Au plan pratique, la typologie que nous avons dégagée, concernant trois configurations de PME, permet de comprendre comment une PME est amenée à se structurer et à modifier son rapport à la formation. Si la structuration des PME semble parfois relever d’une décision individuelle des dirigeants (par exemple, se placer sous bannière dans une optique de croissance de l’entreprise), il reste que les acteurs individuels sont empêchés ou encouragés à agir par des facteurs d’environnement (voir, par exemple, l’action du comité sectoriel pour l’exportation dans le secteur du meuble). En ce sens, le changement en matière de formation dans les PME ne saurait résulter, selon nous, de la seule action des entreprises individuelles pas plus que des seules règles imposées au niveau institutionnel. Le changement dans le rapport des PME à la formation résulterait plutôt d’une interaction entre les choix individuels des entreprises et le contexte institutionnel. Il serait plus précisément le résultat d’une transaction entre la demande en formation des firmes et le cadre institutionnel d’offre de formation.

Aussi, dans notre analyse, les pratiques de formation des entreprises sont-elles vues comme une « construction sociale », c’est dire que les besoins des entreprises, leur demande de formation, n’existent pas en soi; ils sont le résultat du jeu des différents acteurs institutionnels tels les organismes gouvernementaux, les comités sectoriels de main-d’oeuvre, les organismes locaux et régionaux y compris les établissements scolaires qui, par leurs diagnostics d’emploi, leurs analyses de situation de travail ou encore la définition des contenus de formation et leur offre de services interagissent sur les relations formation-emploi. Parmi l’ensemble des institutions, les organismes intermédiaires (niveau méso d’analyse) nous ont de plus semblé jouer un rôle primordial pour susciter la structuration de la formation dans les entreprises.
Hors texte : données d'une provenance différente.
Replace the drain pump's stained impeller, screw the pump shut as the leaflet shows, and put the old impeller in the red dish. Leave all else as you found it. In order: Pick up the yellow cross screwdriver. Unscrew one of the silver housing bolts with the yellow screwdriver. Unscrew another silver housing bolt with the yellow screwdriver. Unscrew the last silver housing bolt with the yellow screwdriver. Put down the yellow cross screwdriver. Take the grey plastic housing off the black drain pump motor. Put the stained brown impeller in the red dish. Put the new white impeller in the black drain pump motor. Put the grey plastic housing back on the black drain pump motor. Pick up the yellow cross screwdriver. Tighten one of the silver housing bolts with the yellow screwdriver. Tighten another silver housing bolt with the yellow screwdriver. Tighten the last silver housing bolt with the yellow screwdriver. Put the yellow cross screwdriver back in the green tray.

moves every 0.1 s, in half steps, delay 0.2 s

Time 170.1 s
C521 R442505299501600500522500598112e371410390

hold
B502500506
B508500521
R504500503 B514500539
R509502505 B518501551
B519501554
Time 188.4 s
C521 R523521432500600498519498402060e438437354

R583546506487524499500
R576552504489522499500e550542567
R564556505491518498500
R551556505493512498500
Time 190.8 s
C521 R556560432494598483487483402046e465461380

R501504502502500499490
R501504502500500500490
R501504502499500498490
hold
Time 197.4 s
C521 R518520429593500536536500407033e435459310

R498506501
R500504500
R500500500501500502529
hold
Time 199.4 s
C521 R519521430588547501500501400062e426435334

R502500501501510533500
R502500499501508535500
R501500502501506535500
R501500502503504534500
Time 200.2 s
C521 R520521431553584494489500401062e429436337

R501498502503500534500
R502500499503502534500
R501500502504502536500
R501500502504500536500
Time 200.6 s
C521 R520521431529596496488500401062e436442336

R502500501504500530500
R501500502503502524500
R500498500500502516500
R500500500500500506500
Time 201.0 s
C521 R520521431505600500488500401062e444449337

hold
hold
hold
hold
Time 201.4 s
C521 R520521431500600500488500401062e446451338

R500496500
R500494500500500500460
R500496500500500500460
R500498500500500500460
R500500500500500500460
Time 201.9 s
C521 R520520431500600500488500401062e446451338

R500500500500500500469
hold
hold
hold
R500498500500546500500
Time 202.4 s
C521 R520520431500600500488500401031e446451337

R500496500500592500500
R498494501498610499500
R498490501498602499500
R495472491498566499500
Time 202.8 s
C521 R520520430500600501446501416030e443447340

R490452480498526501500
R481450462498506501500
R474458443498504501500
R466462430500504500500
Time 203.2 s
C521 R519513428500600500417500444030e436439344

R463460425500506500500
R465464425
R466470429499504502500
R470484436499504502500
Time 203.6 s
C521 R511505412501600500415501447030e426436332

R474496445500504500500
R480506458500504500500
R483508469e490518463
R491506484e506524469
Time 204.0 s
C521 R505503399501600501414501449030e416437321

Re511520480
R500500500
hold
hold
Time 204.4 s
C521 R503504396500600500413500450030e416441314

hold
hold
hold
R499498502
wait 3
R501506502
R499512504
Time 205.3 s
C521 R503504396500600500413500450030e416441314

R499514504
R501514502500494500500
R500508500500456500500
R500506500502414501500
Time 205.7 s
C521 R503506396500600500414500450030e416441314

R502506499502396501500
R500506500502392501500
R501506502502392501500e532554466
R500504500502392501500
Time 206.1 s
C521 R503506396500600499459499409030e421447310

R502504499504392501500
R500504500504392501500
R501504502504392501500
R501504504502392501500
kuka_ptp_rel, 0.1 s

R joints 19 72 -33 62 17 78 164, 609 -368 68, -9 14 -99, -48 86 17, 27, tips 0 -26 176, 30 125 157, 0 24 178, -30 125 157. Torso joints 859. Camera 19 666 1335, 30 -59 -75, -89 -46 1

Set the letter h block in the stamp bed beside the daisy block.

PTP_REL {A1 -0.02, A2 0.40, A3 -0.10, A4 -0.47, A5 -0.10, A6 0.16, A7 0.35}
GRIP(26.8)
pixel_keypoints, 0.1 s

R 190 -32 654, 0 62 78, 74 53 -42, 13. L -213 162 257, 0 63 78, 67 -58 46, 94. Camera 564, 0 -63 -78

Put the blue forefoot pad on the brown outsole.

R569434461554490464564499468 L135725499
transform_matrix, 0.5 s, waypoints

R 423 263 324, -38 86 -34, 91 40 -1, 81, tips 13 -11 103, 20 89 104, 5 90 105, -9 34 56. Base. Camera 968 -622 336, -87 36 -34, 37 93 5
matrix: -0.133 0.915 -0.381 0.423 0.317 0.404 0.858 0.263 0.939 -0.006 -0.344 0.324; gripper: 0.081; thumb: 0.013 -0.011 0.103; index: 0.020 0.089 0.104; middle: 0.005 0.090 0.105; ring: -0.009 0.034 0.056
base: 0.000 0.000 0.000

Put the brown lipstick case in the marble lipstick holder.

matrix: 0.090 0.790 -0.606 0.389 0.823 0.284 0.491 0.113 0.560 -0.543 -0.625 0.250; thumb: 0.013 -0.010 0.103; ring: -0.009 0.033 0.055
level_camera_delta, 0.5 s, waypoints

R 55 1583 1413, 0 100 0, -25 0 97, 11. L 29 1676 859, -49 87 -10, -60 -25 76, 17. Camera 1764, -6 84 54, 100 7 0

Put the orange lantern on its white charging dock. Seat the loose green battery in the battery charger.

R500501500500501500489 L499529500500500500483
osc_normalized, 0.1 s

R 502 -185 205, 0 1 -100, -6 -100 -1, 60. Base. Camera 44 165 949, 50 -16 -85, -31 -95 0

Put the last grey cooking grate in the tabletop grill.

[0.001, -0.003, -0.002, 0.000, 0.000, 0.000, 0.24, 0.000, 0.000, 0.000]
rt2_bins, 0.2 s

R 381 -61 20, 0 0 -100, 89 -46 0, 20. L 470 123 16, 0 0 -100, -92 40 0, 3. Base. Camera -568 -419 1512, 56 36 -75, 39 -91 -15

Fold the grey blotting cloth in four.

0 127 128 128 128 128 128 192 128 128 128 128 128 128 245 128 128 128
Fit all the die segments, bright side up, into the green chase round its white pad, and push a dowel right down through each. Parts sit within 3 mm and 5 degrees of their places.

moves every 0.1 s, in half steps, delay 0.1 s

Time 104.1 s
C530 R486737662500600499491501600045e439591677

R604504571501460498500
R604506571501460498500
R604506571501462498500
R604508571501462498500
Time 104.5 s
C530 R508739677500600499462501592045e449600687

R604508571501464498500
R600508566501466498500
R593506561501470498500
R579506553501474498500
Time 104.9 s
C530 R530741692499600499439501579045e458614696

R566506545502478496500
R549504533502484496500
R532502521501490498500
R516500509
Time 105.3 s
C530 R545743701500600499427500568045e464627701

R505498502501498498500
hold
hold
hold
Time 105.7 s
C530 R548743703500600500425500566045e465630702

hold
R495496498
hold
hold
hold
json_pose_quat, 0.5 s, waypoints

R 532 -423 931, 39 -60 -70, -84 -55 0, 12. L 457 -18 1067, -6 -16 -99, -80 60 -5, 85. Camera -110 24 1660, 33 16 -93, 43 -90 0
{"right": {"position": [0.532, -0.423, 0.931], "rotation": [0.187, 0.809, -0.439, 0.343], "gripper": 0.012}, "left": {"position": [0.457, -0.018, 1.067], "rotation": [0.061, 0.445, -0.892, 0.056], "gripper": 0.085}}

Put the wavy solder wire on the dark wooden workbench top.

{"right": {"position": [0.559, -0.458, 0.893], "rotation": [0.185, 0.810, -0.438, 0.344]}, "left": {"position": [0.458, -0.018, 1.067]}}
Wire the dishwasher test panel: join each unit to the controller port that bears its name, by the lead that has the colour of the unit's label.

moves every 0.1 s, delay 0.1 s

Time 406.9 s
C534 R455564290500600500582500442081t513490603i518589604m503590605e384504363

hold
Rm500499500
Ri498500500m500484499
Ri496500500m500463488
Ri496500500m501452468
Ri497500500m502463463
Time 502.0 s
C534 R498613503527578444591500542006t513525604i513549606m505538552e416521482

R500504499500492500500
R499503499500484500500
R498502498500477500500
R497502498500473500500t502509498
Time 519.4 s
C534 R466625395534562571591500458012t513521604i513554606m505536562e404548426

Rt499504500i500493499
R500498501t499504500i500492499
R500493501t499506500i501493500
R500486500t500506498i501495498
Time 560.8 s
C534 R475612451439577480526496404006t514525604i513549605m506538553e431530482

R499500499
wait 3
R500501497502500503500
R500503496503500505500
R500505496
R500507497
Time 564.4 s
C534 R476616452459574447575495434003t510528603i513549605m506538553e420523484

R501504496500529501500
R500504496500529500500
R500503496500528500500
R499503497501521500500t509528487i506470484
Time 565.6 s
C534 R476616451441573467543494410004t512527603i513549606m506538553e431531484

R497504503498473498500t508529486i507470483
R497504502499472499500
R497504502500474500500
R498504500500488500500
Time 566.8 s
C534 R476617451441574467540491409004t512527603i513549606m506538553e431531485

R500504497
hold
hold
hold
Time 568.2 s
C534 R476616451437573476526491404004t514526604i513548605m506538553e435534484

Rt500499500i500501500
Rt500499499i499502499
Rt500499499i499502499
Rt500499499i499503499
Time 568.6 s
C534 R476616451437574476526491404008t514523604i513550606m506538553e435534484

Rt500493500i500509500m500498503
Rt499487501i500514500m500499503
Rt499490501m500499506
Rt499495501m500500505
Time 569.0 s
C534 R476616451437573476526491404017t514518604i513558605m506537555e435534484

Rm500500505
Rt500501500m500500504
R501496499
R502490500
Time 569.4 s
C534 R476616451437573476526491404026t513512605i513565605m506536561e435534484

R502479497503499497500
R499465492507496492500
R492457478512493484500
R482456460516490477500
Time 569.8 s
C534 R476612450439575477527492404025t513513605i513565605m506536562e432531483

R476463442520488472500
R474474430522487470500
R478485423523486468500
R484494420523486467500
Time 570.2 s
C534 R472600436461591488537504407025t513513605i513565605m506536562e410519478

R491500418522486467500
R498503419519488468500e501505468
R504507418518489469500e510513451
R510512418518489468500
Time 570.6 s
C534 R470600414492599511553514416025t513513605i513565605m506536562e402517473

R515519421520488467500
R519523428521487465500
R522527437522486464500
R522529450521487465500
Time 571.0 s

Ces organismes intermédiaires pourraient ainsi être vus comme le niveau de mise en relation des acteurs individuels avec les institutions dans la négociation de compromis institutionnels et de nouvelles règles du jeu.

Au total, notre analyse a permis de montrer l’importance que prennent, à tous les niveaux, les dispositifs institutionnels pour stimuler la formation dans les PME. Ceci nous amène à conclure à la nécessité d’une prise en compte « systémique » des différents dispositifs institutionnels non seulement pour de futures analyses mais aussi bien dans la mise de l’avant de politiques gouvernementales (Gautié, 1998). Ainsi, s’il ressort de notre analyse que le contexte institutionnel peut accroître la propension des entreprises à former ou à améliorer la gestion de leur formation, ceci ne saurait être atteint, à notre avis, par le renforcement d’un seul dispositif institutionnel. Il y a, au contraire, ce que certains, avec Amable (2005), ont appelé une « complémentarité institutionnelle ». Cette notion permet de comprendre comment, suite au rehaussement du seuil d’assujettissement des entreprises à la loi du 1 % qui enlevait aux plus petites d’entre elles l’obligation de former leur main-d’oeuvre, un nouveau dispositif, celui de la mutualisation des entreprises, visant à les regrouper pour la formation, et qui avait été financé à titre expérimental par le Fonds national, n’a plus reçu d’écho favorable de la part des entreprises. Ce qui nous amène à conclure que lois, normes, organismes intermédiaires et dispositifs de formation de différents niveaux font partie du système global de formation de la main-d’oeuvre au Québec et concourent tous, ensemble, à encadrer les actions des entreprises en matière de formation de leur main-d’oeuvre.